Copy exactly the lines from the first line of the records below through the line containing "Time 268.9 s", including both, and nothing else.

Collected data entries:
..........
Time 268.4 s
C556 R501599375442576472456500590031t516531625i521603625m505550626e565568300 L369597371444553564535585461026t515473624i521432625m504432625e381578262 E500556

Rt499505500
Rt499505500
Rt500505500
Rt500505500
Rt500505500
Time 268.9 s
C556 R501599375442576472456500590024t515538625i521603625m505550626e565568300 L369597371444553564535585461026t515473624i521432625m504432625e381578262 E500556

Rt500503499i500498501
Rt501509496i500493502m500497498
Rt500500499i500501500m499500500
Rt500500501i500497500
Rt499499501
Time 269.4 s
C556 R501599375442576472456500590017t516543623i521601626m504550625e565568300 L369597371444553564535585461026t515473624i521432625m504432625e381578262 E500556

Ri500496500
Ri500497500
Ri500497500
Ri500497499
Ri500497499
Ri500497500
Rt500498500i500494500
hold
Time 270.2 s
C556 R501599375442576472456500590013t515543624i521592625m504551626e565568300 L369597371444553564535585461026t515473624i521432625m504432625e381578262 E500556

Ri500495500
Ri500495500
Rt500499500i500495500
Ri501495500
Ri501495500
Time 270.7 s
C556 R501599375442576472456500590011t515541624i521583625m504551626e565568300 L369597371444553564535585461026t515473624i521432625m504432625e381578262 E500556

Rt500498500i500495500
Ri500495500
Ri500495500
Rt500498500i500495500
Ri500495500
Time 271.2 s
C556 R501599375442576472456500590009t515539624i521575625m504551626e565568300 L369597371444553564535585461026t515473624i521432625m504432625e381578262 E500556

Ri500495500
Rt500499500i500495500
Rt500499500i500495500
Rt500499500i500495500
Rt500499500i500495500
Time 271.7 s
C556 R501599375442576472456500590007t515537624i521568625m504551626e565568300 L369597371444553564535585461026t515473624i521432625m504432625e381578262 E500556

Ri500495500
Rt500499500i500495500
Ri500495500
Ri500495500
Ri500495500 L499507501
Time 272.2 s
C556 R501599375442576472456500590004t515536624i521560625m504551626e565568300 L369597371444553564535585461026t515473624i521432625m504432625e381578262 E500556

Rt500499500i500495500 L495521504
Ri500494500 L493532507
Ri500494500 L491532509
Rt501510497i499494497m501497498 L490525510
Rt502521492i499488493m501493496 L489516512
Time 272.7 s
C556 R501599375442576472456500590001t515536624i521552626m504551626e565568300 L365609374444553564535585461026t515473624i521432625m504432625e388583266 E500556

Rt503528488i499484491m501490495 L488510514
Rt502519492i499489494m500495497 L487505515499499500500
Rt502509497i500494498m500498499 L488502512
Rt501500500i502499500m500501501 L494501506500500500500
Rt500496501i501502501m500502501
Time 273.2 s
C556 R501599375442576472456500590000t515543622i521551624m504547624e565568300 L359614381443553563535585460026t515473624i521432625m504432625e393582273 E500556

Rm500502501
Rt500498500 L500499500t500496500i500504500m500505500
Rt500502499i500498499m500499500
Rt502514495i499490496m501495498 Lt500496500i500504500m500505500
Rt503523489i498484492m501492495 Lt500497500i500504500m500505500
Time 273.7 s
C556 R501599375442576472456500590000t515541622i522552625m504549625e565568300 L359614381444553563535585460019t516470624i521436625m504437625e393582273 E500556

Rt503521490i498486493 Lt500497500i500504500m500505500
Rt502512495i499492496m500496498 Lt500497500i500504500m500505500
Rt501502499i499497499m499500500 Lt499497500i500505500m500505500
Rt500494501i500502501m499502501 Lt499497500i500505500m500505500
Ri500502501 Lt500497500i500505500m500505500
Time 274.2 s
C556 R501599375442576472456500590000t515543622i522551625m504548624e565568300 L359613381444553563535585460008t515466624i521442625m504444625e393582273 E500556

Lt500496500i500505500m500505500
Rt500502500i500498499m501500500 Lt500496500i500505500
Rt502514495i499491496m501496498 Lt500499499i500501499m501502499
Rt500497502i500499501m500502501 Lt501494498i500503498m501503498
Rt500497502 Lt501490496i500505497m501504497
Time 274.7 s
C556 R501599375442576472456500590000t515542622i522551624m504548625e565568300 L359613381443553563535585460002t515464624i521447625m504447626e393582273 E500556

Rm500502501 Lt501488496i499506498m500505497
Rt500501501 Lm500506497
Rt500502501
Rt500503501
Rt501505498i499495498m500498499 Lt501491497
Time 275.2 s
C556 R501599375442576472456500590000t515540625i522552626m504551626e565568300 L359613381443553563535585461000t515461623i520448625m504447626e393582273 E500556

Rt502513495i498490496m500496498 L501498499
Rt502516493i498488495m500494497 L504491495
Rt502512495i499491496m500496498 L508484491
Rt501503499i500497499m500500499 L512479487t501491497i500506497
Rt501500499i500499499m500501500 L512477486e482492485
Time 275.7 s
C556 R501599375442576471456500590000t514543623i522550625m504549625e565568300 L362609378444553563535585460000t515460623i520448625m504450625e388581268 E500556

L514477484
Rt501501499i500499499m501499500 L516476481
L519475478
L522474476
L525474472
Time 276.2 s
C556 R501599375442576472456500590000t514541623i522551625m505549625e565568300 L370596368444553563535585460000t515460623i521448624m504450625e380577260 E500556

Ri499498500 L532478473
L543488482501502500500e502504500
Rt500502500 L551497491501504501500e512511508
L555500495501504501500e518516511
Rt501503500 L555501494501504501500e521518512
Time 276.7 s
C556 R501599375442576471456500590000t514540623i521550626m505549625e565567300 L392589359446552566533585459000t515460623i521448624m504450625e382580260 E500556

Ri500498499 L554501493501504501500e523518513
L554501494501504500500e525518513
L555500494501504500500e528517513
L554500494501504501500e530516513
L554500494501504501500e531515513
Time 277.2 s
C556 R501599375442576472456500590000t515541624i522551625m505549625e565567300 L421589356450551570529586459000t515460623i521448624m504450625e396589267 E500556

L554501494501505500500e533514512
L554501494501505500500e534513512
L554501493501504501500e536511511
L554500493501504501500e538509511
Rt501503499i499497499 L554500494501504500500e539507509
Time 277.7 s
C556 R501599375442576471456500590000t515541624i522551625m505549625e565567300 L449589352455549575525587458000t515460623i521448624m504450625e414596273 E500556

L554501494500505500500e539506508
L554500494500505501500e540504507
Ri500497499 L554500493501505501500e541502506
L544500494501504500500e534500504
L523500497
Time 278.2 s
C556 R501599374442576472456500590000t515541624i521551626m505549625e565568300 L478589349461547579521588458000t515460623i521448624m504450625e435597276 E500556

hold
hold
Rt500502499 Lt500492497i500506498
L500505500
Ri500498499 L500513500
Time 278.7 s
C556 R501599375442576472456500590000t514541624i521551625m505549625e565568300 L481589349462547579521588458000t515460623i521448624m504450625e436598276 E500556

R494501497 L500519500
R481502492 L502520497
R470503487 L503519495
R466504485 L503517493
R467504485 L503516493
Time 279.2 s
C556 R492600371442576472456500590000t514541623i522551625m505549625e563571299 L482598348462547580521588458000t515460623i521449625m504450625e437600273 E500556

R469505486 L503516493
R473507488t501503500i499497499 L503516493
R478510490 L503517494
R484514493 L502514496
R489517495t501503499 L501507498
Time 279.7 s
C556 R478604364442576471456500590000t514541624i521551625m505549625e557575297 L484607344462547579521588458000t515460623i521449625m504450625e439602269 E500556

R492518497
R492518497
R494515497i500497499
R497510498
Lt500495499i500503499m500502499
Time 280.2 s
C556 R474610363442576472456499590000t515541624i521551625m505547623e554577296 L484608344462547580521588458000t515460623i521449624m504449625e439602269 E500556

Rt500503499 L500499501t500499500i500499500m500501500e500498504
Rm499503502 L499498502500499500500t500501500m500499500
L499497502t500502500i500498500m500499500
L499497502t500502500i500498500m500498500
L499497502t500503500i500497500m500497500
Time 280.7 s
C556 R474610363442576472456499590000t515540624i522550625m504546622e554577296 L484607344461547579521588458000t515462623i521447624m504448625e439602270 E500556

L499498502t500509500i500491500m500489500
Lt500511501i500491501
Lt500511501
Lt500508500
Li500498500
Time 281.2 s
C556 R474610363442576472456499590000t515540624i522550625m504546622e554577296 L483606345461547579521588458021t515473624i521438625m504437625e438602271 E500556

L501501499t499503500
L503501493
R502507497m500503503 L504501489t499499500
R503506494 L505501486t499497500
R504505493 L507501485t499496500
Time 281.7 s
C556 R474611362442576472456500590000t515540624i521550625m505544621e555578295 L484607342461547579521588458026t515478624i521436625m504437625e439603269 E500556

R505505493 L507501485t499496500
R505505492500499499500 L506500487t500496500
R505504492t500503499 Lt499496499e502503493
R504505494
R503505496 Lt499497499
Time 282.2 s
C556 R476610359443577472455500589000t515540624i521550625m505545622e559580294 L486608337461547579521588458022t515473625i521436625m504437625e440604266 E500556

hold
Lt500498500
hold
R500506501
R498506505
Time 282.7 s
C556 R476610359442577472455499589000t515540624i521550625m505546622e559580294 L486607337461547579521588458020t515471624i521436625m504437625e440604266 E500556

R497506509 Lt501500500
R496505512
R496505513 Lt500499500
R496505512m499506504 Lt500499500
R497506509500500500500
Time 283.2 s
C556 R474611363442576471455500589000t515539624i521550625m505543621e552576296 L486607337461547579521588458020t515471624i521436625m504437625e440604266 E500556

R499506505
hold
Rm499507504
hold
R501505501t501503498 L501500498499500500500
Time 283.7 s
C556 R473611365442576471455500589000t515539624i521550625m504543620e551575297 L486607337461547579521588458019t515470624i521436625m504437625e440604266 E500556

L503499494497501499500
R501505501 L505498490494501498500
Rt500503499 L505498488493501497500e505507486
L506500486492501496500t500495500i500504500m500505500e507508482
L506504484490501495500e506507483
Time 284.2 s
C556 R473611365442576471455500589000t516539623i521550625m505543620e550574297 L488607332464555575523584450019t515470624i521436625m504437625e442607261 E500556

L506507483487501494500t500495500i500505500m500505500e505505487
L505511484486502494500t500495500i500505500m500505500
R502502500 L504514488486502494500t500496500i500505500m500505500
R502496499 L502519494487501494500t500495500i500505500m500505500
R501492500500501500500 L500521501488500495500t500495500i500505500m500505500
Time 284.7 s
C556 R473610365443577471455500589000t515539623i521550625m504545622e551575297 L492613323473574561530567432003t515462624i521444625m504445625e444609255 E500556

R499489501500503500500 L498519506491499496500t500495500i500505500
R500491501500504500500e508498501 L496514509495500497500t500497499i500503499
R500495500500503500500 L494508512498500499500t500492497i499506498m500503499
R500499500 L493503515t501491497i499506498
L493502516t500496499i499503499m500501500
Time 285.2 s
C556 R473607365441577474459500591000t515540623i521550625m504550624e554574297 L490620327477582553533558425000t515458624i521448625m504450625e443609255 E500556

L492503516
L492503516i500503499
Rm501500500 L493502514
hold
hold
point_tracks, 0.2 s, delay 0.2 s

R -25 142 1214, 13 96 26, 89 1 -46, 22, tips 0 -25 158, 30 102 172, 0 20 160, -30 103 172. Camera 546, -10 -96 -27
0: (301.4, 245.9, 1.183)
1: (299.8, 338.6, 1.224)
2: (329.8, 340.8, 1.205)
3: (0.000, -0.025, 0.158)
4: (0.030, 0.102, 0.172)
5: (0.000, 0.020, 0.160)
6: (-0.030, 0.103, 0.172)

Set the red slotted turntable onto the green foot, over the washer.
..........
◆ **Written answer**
Time 268.4 s
C556 R501599375442576472456500590031t516531625i521603625m505550626e565568300 L369597371444553564535585461026t515473624i521432625m504432625e381578262 E500556

Rt499505500
Rt499505500
Rt500505500
Rt500505500
Rt500505500
Time 268.9 s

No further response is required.